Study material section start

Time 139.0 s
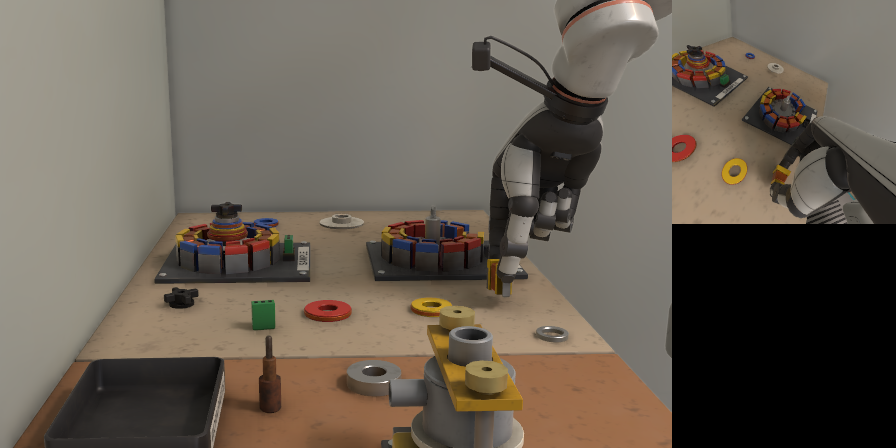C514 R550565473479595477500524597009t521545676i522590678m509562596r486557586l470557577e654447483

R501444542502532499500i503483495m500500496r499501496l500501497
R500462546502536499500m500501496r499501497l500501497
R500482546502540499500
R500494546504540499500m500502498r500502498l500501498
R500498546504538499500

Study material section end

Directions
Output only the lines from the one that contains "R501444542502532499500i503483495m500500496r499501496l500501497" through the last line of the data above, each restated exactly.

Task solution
R501444542502532499500i503483495m500500496r499501496l500501497
R500462546502536499500m500501496r499501497l500501497
R500482546502540499500
R500494546504540499500m500502498r500502498l500501498
R500498546504538499500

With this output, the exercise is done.